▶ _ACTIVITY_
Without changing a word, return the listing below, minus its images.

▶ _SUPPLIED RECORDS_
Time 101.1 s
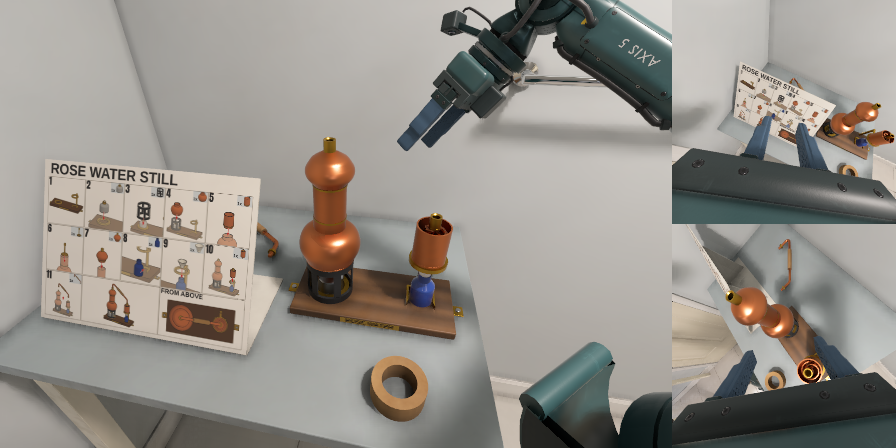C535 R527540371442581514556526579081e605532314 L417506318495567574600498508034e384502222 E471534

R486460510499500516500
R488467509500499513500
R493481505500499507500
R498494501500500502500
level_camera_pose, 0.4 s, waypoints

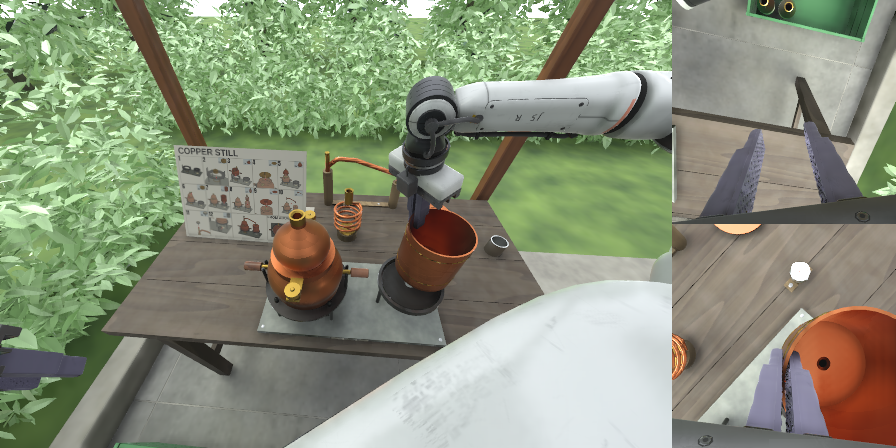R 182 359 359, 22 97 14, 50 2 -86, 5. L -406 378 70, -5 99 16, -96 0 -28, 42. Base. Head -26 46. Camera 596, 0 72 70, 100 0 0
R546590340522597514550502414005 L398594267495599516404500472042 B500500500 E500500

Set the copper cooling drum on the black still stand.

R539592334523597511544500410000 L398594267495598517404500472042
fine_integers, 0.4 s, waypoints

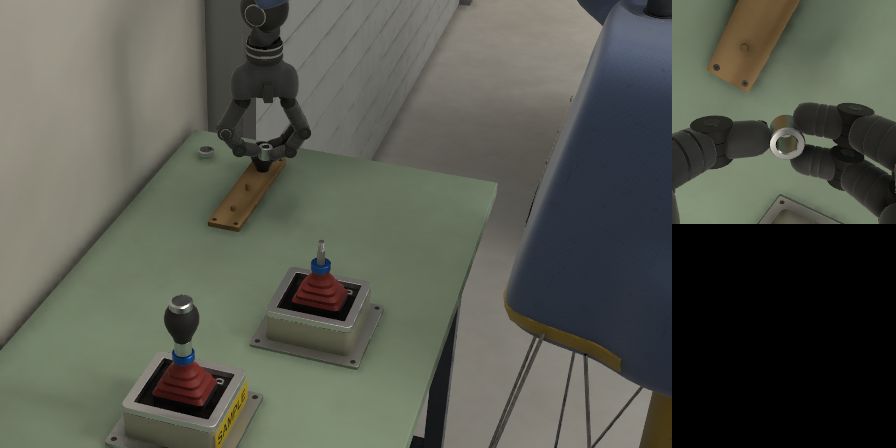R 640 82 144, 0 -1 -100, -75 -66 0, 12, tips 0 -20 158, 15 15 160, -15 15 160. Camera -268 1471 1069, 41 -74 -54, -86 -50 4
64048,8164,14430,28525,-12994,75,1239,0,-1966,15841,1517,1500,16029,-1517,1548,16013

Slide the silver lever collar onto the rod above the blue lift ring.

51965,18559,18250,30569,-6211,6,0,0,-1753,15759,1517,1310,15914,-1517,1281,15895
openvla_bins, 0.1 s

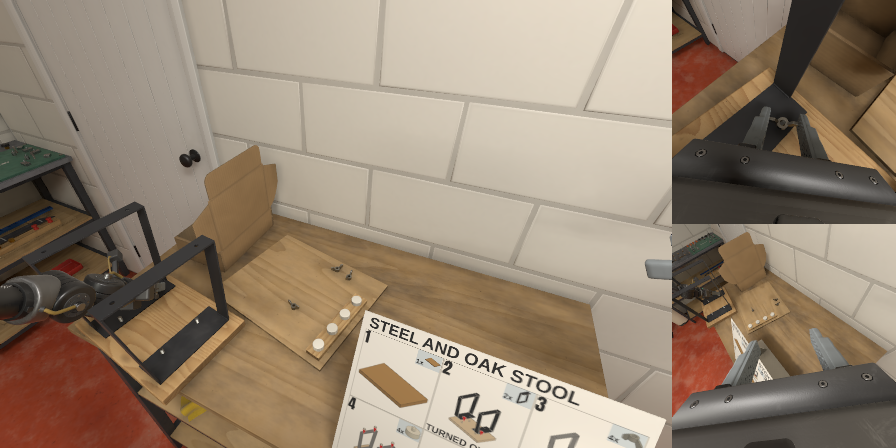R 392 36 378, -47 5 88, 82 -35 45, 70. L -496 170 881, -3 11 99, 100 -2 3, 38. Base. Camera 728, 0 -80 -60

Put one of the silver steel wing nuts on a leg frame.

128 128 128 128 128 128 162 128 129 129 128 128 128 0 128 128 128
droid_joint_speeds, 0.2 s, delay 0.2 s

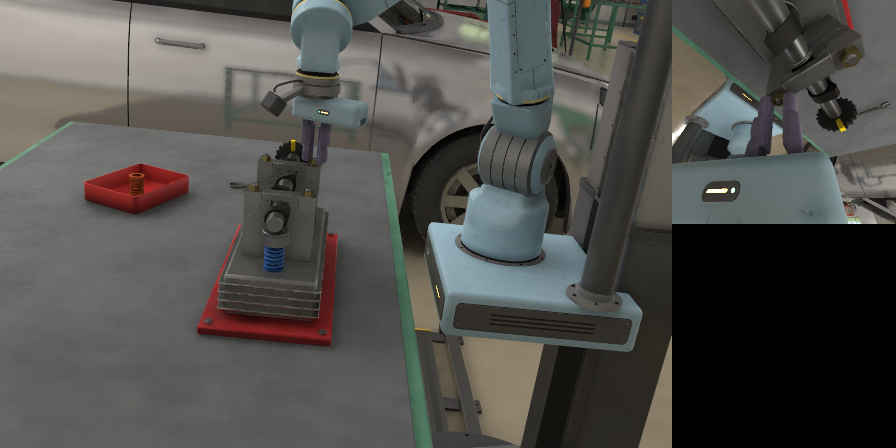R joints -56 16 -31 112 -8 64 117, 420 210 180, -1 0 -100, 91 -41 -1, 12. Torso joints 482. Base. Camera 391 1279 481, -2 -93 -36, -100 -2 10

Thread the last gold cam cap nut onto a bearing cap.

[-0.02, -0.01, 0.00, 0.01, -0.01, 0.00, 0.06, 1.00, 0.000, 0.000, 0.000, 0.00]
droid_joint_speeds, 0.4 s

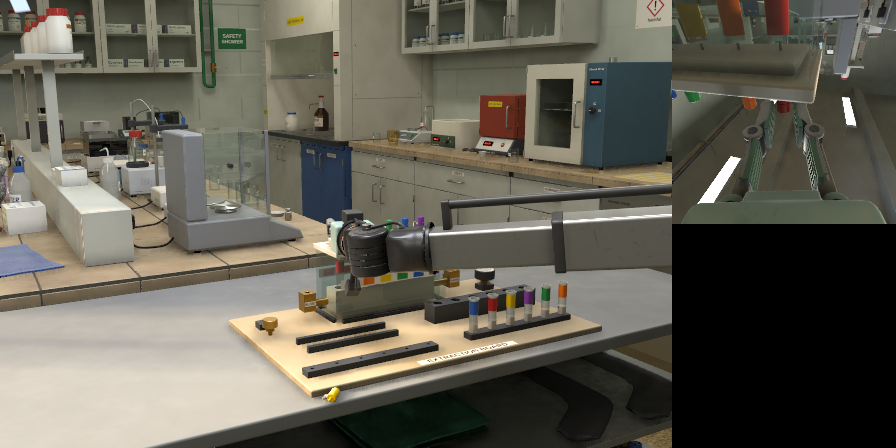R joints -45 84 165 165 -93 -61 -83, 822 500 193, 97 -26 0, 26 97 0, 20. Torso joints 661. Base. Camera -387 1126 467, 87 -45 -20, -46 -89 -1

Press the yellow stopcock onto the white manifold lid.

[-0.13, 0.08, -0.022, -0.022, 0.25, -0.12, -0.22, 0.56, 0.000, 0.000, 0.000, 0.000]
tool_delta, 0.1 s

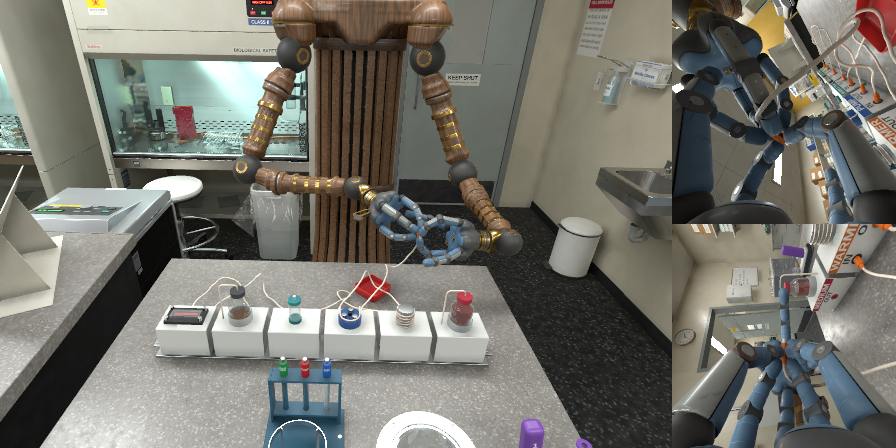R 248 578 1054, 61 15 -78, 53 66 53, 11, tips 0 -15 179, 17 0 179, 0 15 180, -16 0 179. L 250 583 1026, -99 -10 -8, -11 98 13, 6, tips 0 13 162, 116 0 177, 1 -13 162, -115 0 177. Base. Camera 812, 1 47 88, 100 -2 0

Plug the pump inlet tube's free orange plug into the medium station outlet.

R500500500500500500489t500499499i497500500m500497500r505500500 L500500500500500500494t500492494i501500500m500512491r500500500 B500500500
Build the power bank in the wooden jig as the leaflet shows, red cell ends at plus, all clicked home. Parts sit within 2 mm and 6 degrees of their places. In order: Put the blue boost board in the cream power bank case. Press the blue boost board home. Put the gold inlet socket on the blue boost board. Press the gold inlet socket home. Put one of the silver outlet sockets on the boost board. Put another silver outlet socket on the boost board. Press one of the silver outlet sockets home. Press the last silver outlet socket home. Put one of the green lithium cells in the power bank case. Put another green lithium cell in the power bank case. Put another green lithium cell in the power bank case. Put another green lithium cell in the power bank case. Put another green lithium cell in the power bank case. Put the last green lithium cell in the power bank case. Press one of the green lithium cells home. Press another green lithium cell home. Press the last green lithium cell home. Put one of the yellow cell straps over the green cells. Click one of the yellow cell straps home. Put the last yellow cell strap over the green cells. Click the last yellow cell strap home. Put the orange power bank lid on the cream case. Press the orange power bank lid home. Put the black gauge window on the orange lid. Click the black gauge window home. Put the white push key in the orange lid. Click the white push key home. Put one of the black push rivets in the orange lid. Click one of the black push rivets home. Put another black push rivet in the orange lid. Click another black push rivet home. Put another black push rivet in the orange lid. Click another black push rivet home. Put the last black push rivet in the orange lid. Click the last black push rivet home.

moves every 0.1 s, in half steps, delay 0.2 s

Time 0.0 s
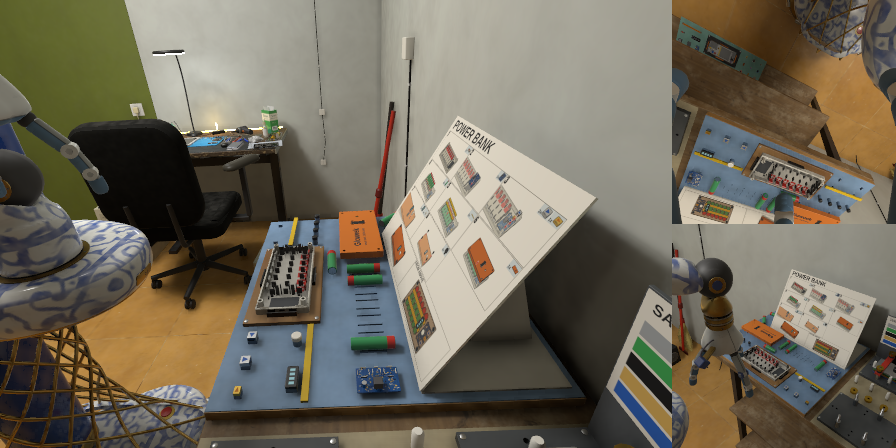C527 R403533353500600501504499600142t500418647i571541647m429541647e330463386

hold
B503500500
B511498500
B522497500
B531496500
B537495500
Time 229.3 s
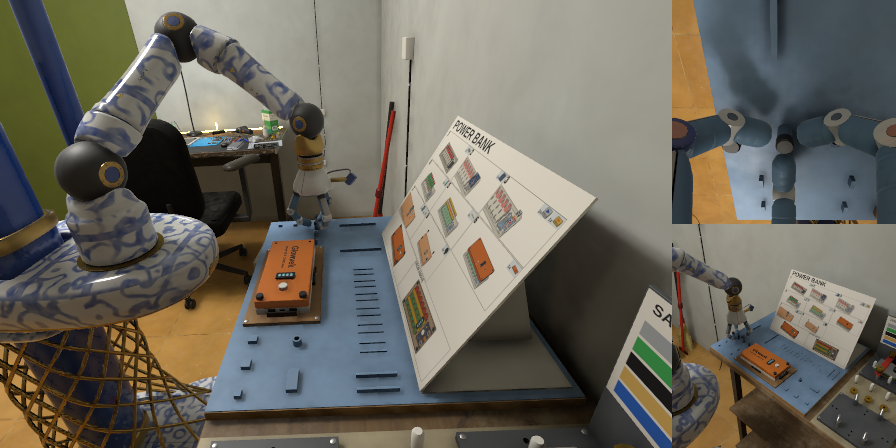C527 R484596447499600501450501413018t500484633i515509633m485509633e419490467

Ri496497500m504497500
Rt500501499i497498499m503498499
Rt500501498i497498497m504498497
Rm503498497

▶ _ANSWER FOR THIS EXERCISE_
Time 101.1 s
C535 R527540371442581514556526579081e605532314 L417506318495567574600498508034e384502222 E471534

R486460510499500516500
R488467509500499513500
R493481505500499507500
R498494501500500502500
level_camera_pose, 0.4 s, waypoints

R 182 359 359, 22 97 14, 50 2 -86, 5. L -406 378 70, -5 99 16, -96 0 -28, 42. Base. Head -26 46. Camera 596, 0 72 70, 100 0 0
R546590340522597514550502414005 L398594267495599516404500472042 B500500500 E500500

Set the copper cooling drum on the black still stand.

R539592334523597511544500410000 L398594267495598517404500472042
fine_integers, 0.4 s, waypoints

R 640 82 144, 0 -1 -100, -75 -66 0, 12, tips 0 -20 158, 15 15 160, -15 15 160. Camera -268 1471 1069, 41 -74 -54, -86 -50 4
64048,8164,14430,28525,-12994,75,1239,0,-1966,15841,1517,1500,16029,-1517,1548,16013

Slide the silver lever collar onto the rod above the blue lift ring.

51965,18559,18250,30569,-6211,6,0,0,-1753,15759,1517,1310,15914,-1517,1281,15895
openvla_bins, 0.1 s

R 392 36 378, -47 5 88, 82 -35 45, 70. L -496 170 881, -3 11 99, 100 -2 3, 38. Base. Camera 728, 0 -80 -60

Put one of the silver steel wing nuts on a leg frame.

128 128 128 128 128 128 162 128 129 129 128 128 128 0 128 128 128
droid_joint_speeds, 0.2 s, delay 0.2 s

R joints -56 16 -31 112 -8 64 117, 420 210 180, -1 0 -100, 91 -41 -1, 12. Torso joints 482. Base. Camera 391 1279 481, -2 -93 -36, -100 -2 10

Thread the last gold cam cap nut onto a bearing cap.

[-0.02, -0.01, 0.00, 0.01, -0.01, 0.00, 0.06, 1.00, 0.000, 0.000, 0.000, 0.00]
droid_joint_speeds, 0.4 s

R joints -45 84 165 165 -93 -61 -83, 822 500 193, 97 -26 0, 26 97 0, 20. Torso joints 661. Base. Camera -387 1126 467, 87 -45 -20, -46 -89 -1

Press the yellow stopcock onto the white manifold lid.

[-0.13, 0.08, -0.022, -0.022, 0.25, -0.12, -0.22, 0.56, 0.000, 0.000, 0.000, 0.000]
tool_delta, 0.1 s

R 248 578 1054, 61 15 -78, 53 66 53, 11, tips 0 -15 179, 17 0 179, 0 15 180, -16 0 179. L 250 583 1026, -99 -10 -8, -11 98 13, 6, tips 0 13 162, 116 0 177, 1 -13 162, -115 0 177. Base. Camera 812, 1 47 88, 100 -2 0

Plug the pump inlet tube's free orange plug into the medium station outlet.

R500500500500500500489t500499499i497500500m500497500r505500500 L500500500500500500494t500492494i501500500m500512491r500500500 B500500500
Build the power bank in the wooden jig as the leaflet shows, red cell ends at plus, all clicked home. Parts sit within 2 mm and 6 degrees of their places. In order: Put the blue boost board in the cream power bank case. Press the blue boost board home. Put the gold inlet socket on the blue boost board. Press the gold inlet socket home. Put one of the silver outlet sockets on the boost board. Put another silver outlet socket on the boost board. Press one of the silver outlet sockets home. Press the last silver outlet socket home. Put one of the green lithium cells in the power bank case. Put another green lithium cell in the power bank case. Put another green lithium cell in the power bank case. Put another green lithium cell in the power bank case. Put another green lithium cell in the power bank case. Put the last green lithium cell in the power bank case. Press one of the green lithium cells home. Press another green lithium cell home. Press the last green lithium cell home. Put one of the yellow cell straps over the green cells. Click one of the yellow cell straps home. Put the last yellow cell strap over the green cells. Click the last yellow cell strap home. Put the orange power bank lid on the cream case. Press the orange power bank lid home. Put the black gauge window on the orange lid. Click the black gauge window home. Put the white push key in the orange lid. Click the white push key home. Put one of the black push rivets in the orange lid. Click one of the black push rivets home. Put another black push rivet in the orange lid. Click another black push rivet home. Put another black push rivet in the orange lid. Click another black push rivet home. Put the last black push rivet in the orange lid. Click the last black push rivet home.

moves every 0.1 s, in half steps, delay 0.2 s

Time 0.0 s
C527 R403533353500600501504499600142t500418647i571541647m429541647e330463386

hold
B503500500
B511498500
B522497500
B531496500
B537495500
Time 229.3 s
C527 R484596447499600501450501413018t500484633i515509633m485509633e419490467

Ri496497500m504497500
Rt500501499i497498499m503498499
Rt500501498i497498497m504498497
Rm503498497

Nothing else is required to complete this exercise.